Sociology 250 - Introduction to Social Theory
Instructor: Paul Gingrich
office: CL 217
Classes: Monday, Wednesday, Friday, 9:30 a.m. – 10:20 a.m., CL407
Office Hours: Monday 1:30 p.m. - 2:30 p.m., Friday 10:30 a.m – 11:30 a.m.,
or by appointment.
Bert N. Adams and R. A. Sydie, Sociological Theory. HM585 A33 2001
Additional materials located at the reserve desk of the University Library or on the above web site.
Assigments and Grading:
October 9 First short paper due 12 points
October 21 Midterm examination 25 points
November 18 Second short paper due 12 points
December 9 Third short paper due 12 points
December 9 Final examination, 9:00 a.m. – 12:00 noon 35 points
Discussion and participation 4 points
Total 100 points
Special Needs: If there is any student in this course who, because of a disability, may have a need for accommodations, please discuss this with the instructor. You should also contact the Coordinator of Special Needs Services at 585-463l.
An introductory discussion of the emergence of sociological theory, the work of the "founding figures," as well as major developments in 20th-century thought.
Sociology 250, Fall 2002. Tentative Class Schedule and Readings
September 3 Introduction Ch. 1-2
September 9 Durkheim Ch. 4
September 16 Marx Ch. 5
September 23 Marx Ch. 5-6
September 30 Weber Ch. 7
October 7 Weber Ch. 7
October 14 Simmel Ch. 8
October 21 Other voices Ch. 11-12
October 28 Society, self, mind Ch. 13
November 4 Functionalism Ch. 14
November 11 Conflict approaches Ch. 16-18
November 18 Contemporary approaches Ch. 20-23
November 25 Canadian approaches handouts
December 2 Review Ch. 19, 24
December 9 Final examination, 9:00 a.m. – 12:00 noon
This class provides a survey of theoretical approaches to the study of sociology. We first examine the approaches of the founding figures of the late nineteenth and early twentieth century – Durkheim, Marx, Weber, and Simmel – these are the subjects of the midterm examination. Following this, we examine early sociological approaches to social interaction, women, and minorities. We then survey more recent functionalist, conflict, and social interactionist approaches. Near the end of the semester we discuss contemporary approaches to the study of sociology; the class concludes with a short discussion of postmodern social theory and Canadian contributions to the study of sociology.

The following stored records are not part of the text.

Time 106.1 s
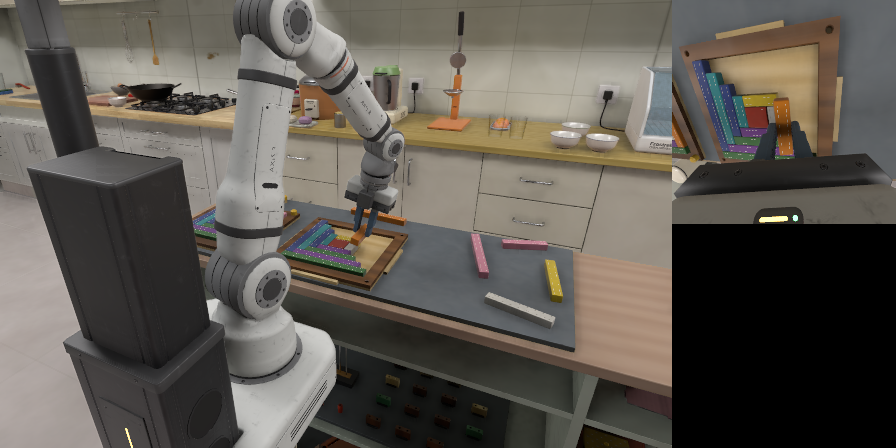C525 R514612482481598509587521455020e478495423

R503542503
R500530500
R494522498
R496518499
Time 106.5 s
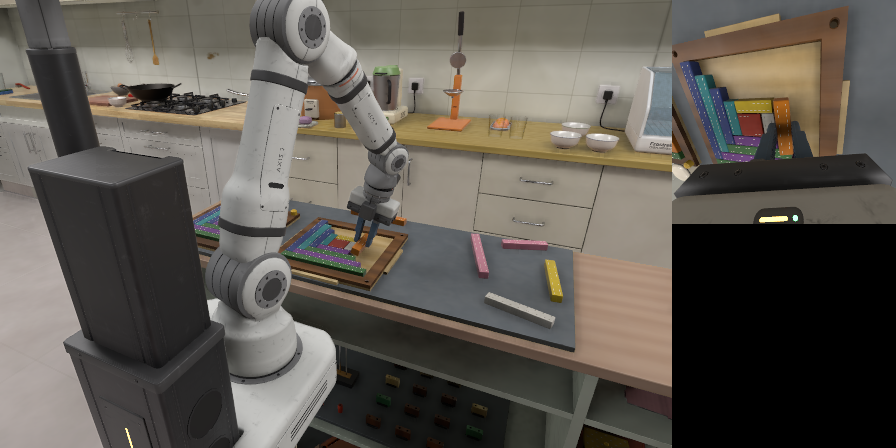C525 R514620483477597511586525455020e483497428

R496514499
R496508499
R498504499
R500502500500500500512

The three short papers are on specific topics and are to be three to five double-spaced pages in length. The four points for discussion and participation will be assessed by the instructor, based on participation. The final examination is a comprehensive examination, with greater emphasis placed on issues examined in the last half of the semester.